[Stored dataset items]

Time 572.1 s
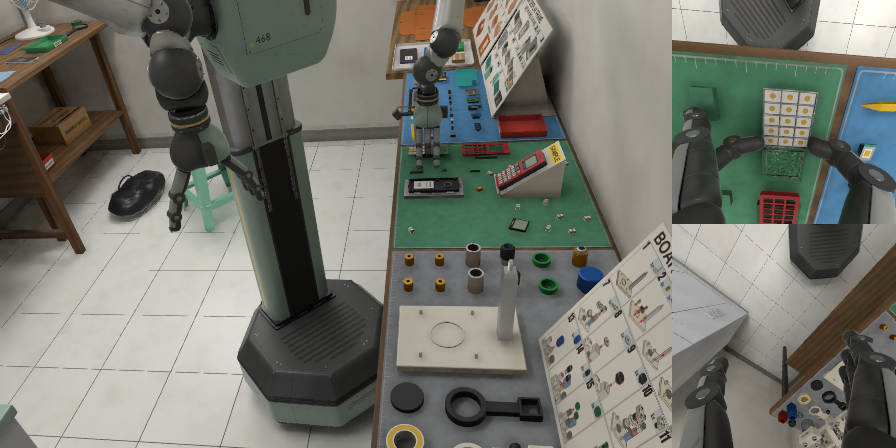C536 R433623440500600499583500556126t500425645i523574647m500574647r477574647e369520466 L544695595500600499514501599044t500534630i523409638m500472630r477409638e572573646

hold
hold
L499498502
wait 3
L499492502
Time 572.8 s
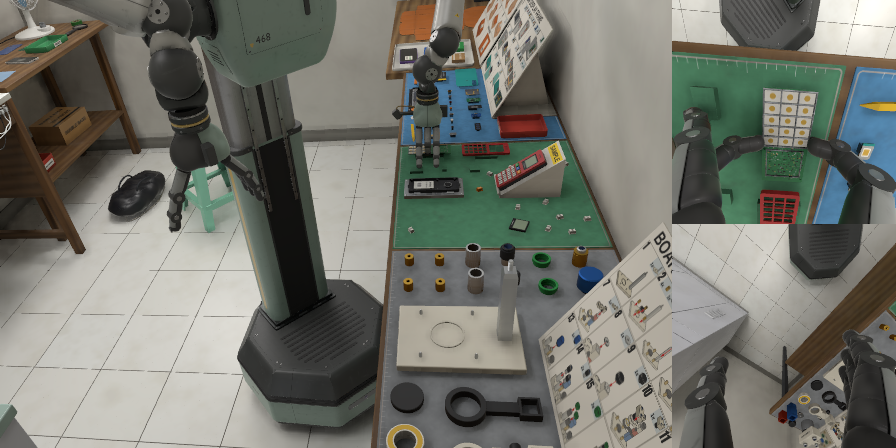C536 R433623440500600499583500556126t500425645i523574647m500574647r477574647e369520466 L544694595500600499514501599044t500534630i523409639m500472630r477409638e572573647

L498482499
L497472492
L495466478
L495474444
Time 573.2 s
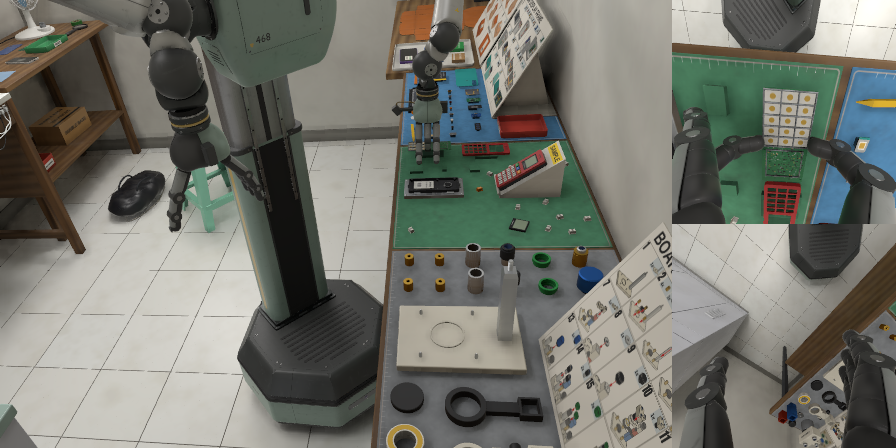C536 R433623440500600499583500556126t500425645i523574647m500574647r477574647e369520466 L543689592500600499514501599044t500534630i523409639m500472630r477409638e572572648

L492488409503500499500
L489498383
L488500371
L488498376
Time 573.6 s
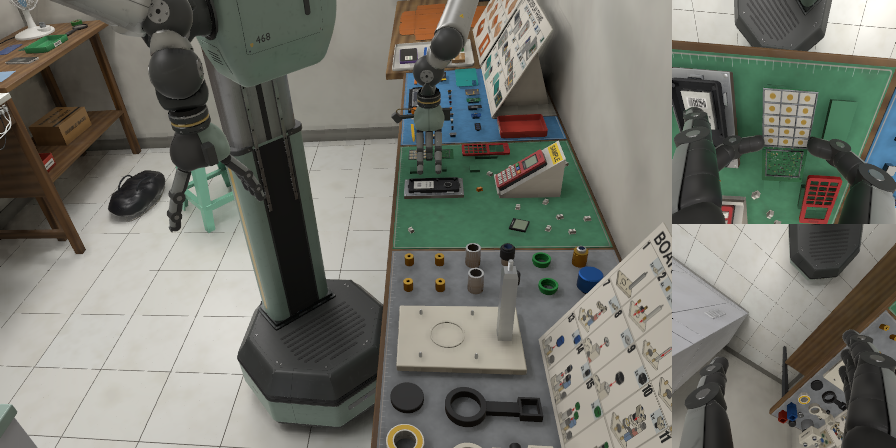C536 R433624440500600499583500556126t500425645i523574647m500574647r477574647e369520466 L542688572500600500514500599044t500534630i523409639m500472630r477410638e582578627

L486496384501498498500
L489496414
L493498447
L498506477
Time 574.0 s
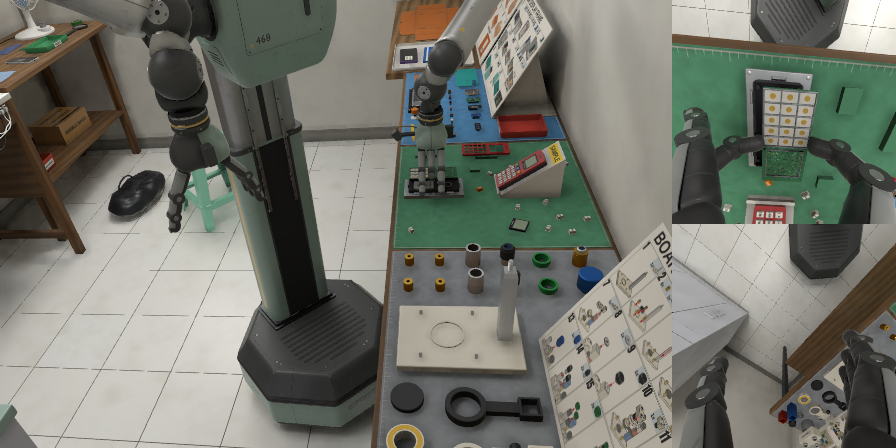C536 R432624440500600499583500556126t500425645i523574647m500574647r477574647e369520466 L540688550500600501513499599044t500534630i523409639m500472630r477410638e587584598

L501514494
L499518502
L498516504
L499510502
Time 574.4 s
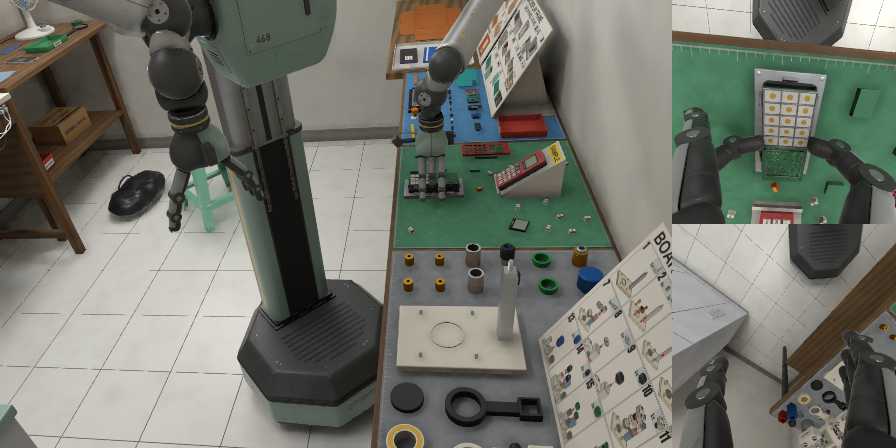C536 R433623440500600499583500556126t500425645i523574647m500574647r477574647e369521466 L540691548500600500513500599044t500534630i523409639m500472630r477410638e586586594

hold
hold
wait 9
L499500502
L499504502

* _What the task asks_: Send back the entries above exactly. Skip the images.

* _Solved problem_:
Time 572.1 s
C536 R433623440500600499583500556126t500425645i523574647m500574647r477574647e369520466 L544695595500600499514501599044t500534630i523409638m500472630r477409638e572573646

hold
hold
L499498502
wait 3
L499492502
Time 572.8 s
C536 R433623440500600499583500556126t500425645i523574647m500574647r477574647e369520466 L544694595500600499514501599044t500534630i523409639m500472630r477409638e572573647

L498482499
L497472492
L495466478
L495474444
Time 573.2 s
C536 R433623440500600499583500556126t500425645i523574647m500574647r477574647e369520466 L543689592500600499514501599044t500534630i523409639m500472630r477409638e572572648

L492488409503500499500
L489498383
L488500371
L488498376
Time 573.6 s
C536 R433624440500600499583500556126t500425645i523574647m500574647r477574647e369520466 L542688572500600500514500599044t500534630i523409639m500472630r477410638e582578627

L486496384501498498500
L489496414
L493498447
L498506477
Time 574.0 s
C536 R432624440500600499583500556126t500425645i523574647m500574647r477574647e369520466 L540688550500600501513499599044t500534630i523409639m500472630r477410638e587584598

L501514494
L499518502
L498516504
L499510502
Time 574.4 s
C536 R433623440500600499583500556126t500425645i523574647m500574647r477574647e369521466 L540691548500600500513500599044t500534630i523409639m500472630r477410638e586586594

hold
hold
wait 9
L499500502
L499504502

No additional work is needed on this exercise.